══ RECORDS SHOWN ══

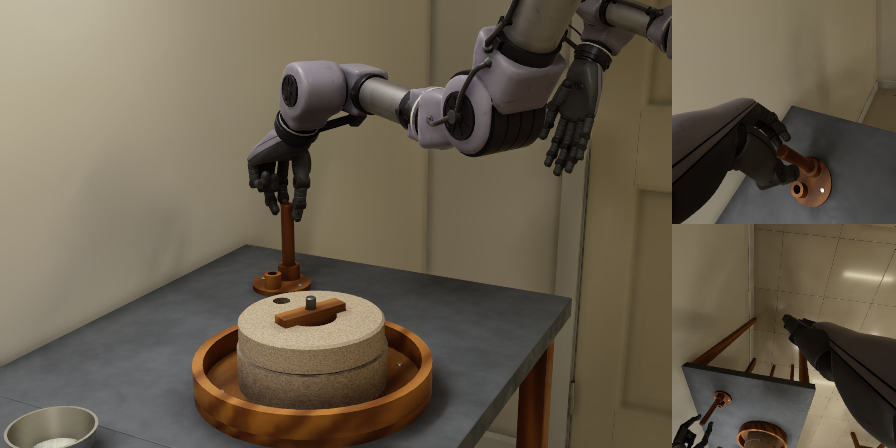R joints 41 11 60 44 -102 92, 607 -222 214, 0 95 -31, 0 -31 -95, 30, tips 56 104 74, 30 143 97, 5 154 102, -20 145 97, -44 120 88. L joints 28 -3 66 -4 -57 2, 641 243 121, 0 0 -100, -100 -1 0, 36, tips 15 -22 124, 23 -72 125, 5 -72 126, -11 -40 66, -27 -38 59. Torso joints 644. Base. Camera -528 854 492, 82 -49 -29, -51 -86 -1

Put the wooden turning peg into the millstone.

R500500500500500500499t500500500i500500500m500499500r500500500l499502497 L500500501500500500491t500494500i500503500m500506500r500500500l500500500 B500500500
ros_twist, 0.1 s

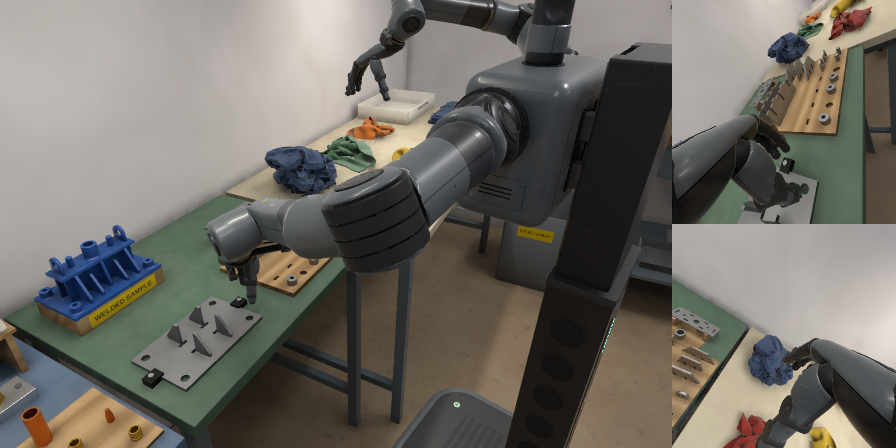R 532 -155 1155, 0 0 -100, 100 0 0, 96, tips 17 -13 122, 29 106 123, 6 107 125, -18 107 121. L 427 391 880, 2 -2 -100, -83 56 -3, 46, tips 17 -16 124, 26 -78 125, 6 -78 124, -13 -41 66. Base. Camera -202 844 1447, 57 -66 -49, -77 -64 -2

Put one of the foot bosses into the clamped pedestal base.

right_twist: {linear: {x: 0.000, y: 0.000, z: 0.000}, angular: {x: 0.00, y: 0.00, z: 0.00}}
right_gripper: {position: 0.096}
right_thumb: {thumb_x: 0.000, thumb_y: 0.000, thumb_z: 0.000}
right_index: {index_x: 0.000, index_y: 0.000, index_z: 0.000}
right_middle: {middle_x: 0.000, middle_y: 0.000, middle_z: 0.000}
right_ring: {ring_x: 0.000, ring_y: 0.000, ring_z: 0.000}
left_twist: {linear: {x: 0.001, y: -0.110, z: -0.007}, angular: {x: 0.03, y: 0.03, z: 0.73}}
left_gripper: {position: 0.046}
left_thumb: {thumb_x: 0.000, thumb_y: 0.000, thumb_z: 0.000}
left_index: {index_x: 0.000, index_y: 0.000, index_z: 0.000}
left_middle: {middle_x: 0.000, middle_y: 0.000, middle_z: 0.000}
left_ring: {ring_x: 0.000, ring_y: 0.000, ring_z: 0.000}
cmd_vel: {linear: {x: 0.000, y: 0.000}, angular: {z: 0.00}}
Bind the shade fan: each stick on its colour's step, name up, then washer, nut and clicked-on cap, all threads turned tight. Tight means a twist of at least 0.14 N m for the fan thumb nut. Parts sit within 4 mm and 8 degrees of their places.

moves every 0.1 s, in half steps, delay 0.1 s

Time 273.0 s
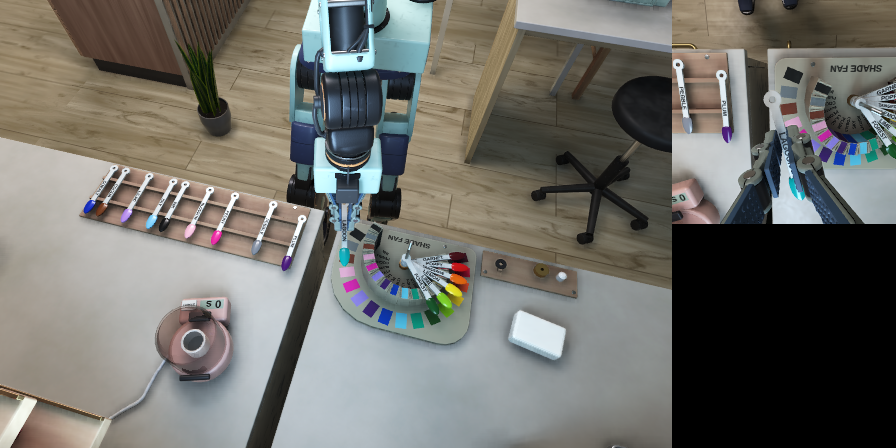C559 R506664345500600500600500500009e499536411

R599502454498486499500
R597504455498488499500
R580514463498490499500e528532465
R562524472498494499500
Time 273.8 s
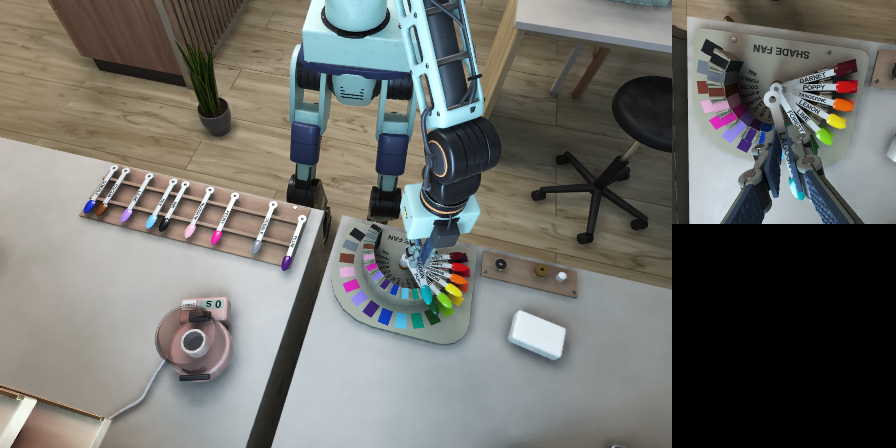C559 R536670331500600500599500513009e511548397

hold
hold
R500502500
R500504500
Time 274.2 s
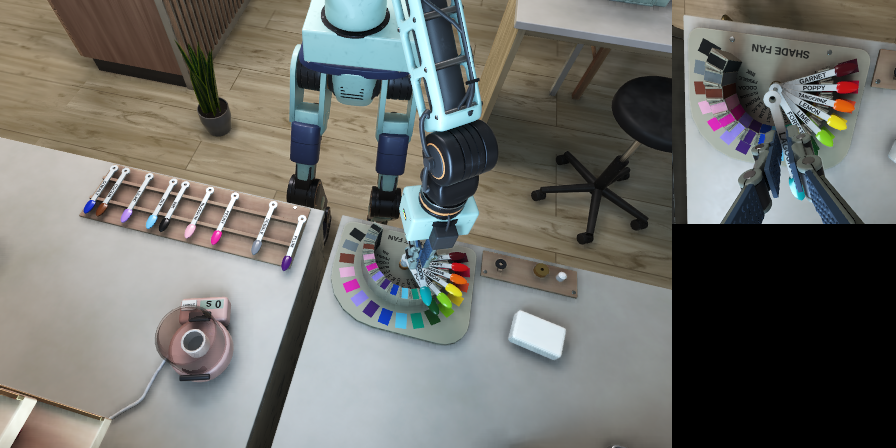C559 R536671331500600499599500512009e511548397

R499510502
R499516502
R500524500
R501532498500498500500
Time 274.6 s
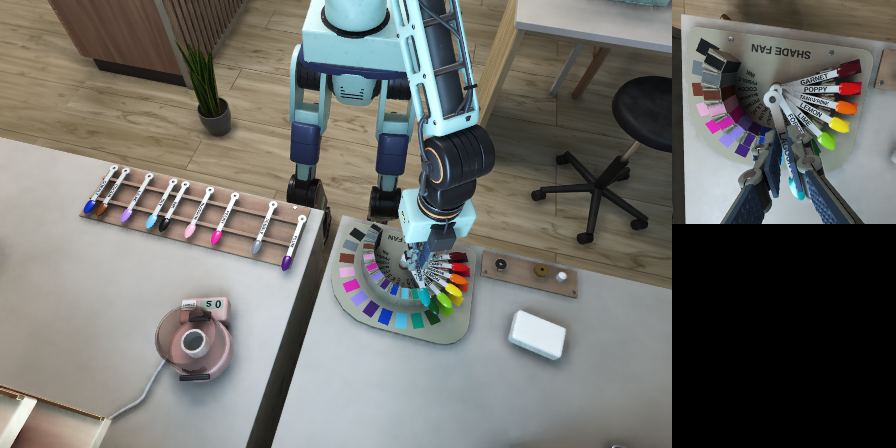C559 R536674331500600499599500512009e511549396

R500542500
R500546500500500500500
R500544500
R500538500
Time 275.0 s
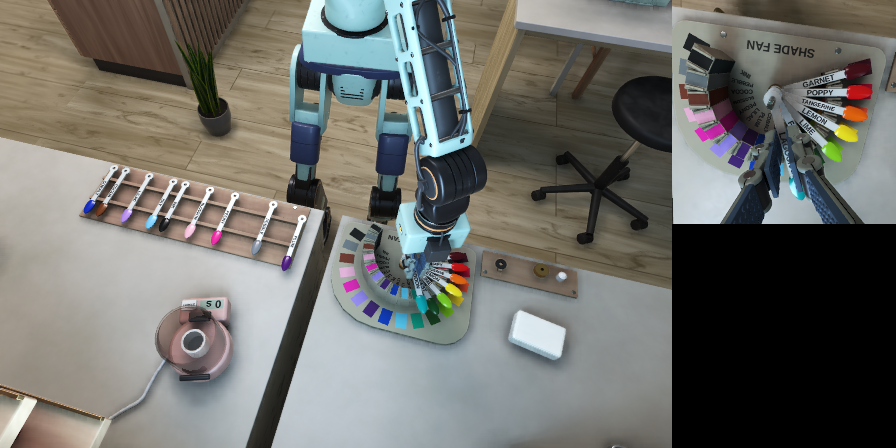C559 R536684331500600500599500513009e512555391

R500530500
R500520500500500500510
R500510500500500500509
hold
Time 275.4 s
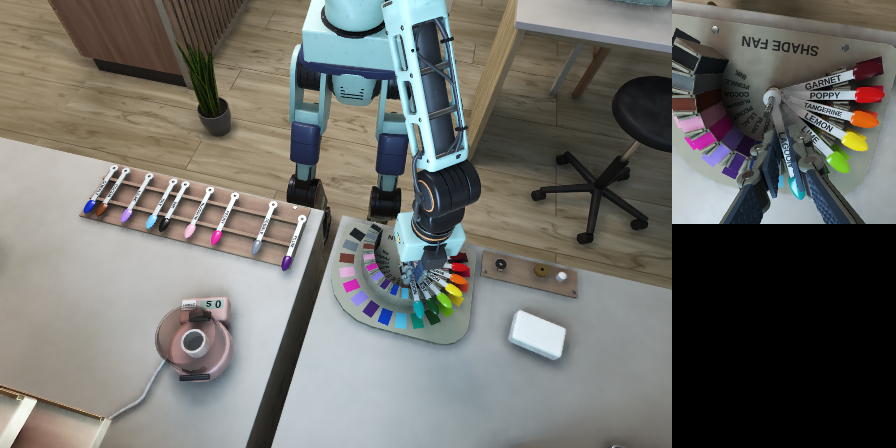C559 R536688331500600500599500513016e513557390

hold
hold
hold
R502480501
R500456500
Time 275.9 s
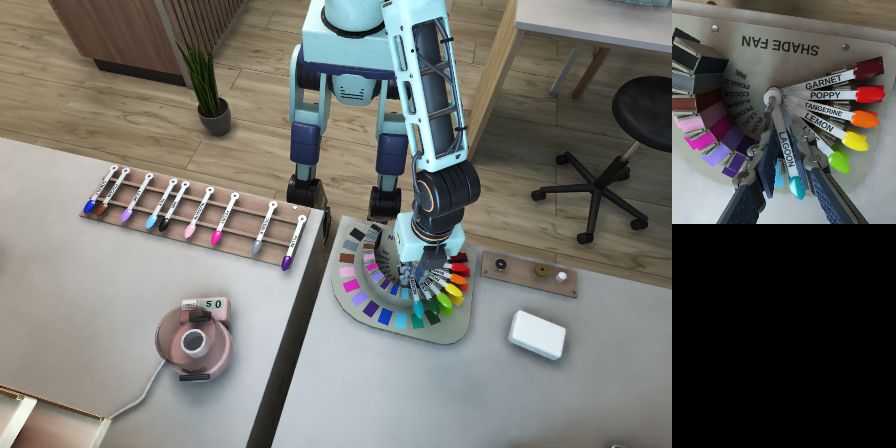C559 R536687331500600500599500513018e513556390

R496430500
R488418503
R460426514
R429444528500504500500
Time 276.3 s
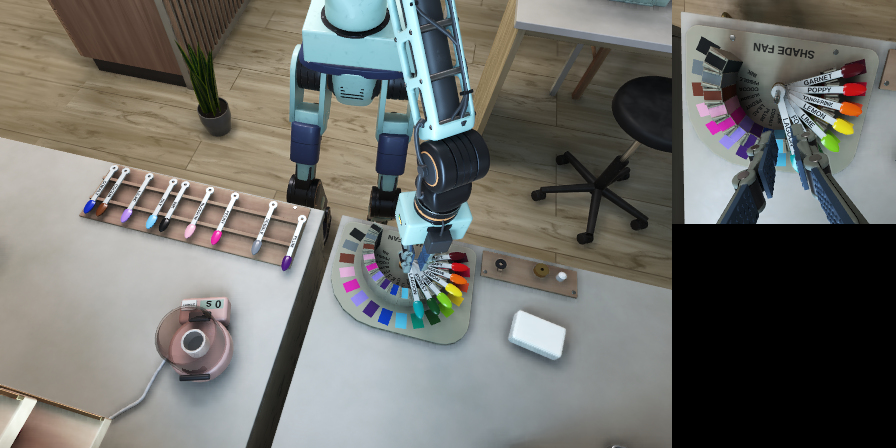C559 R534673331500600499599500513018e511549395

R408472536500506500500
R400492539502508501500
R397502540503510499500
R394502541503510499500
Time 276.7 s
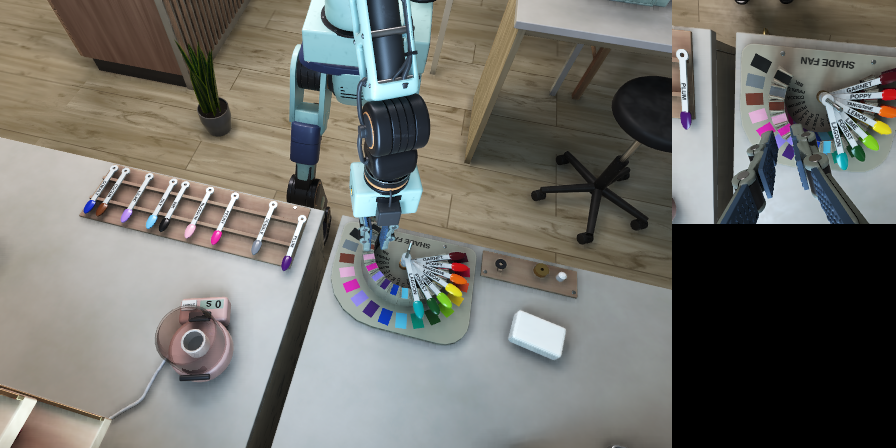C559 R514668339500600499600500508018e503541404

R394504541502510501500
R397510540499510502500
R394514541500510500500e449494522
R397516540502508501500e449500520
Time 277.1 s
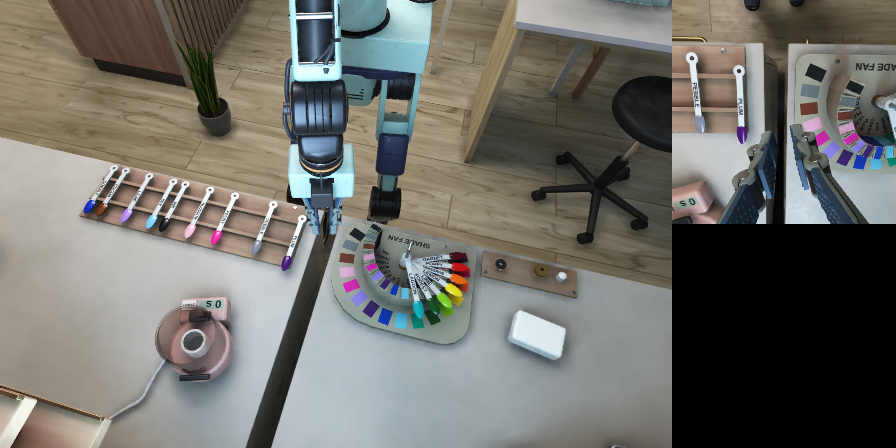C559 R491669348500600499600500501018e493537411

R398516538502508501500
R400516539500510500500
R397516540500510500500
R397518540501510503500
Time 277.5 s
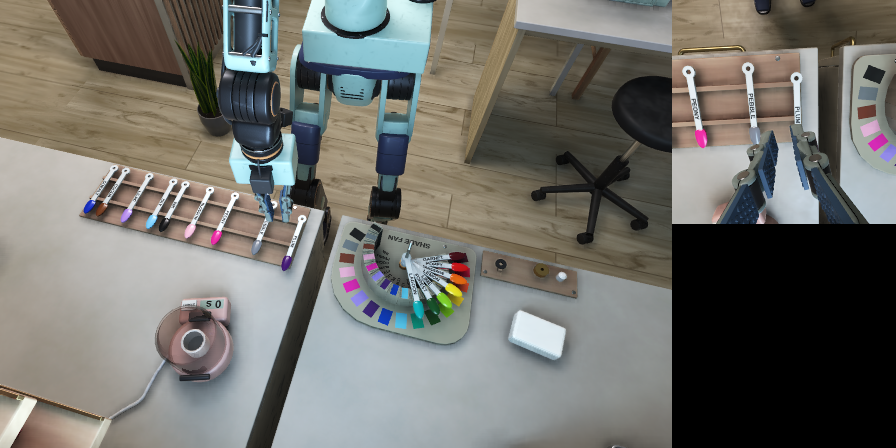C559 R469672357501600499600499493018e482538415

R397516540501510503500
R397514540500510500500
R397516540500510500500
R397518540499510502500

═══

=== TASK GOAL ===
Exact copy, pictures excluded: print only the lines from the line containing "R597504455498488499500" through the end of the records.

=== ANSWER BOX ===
R597504455498488499500
R580514463498490499500e528532465
R562524472498494499500
Time 273.8 s
C559 R536670331500600500599500513009e511548397

hold
hold
R500502500
R500504500
Time 274.2 s
C559 R536671331500600499599500512009e511548397

R499510502
R499516502
R500524500
R501532498500498500500
Time 274.6 s
C559 R536674331500600499599500512009e511549396

R500542500
R500546500500500500500
R500544500
R500538500
Time 275.0 s
C559 R536684331500600500599500513009e512555391

R500530500
R500520500500500500510
R500510500500500500509
hold
Time 275.4 s
C559 R536688331500600500599500513016e513557390

hold
hold
hold
R502480501
R500456500
Time 275.9 s
C559 R536687331500600500599500513018e513556390

R496430500
R488418503
R460426514
R429444528500504500500
Time 276.3 s
C559 R534673331500600499599500513018e511549395

R408472536500506500500
R400492539502508501500
R397502540503510499500
R394502541503510499500
Time 276.7 s
C559 R514668339500600499600500508018e503541404

R394504541502510501500
R397510540499510502500
R394514541500510500500e449494522
R397516540502508501500e449500520
Time 277.1 s
C559 R491669348500600499600500501018e493537411

R398516538502508501500
R400516539500510500500
R397516540500510500500
R397518540501510503500
Time 277.5 s
C559 R469672357501600499600499493018e482538415

R397516540501510503500
R397514540500510500500
R397516540500510500500
R397518540499510502500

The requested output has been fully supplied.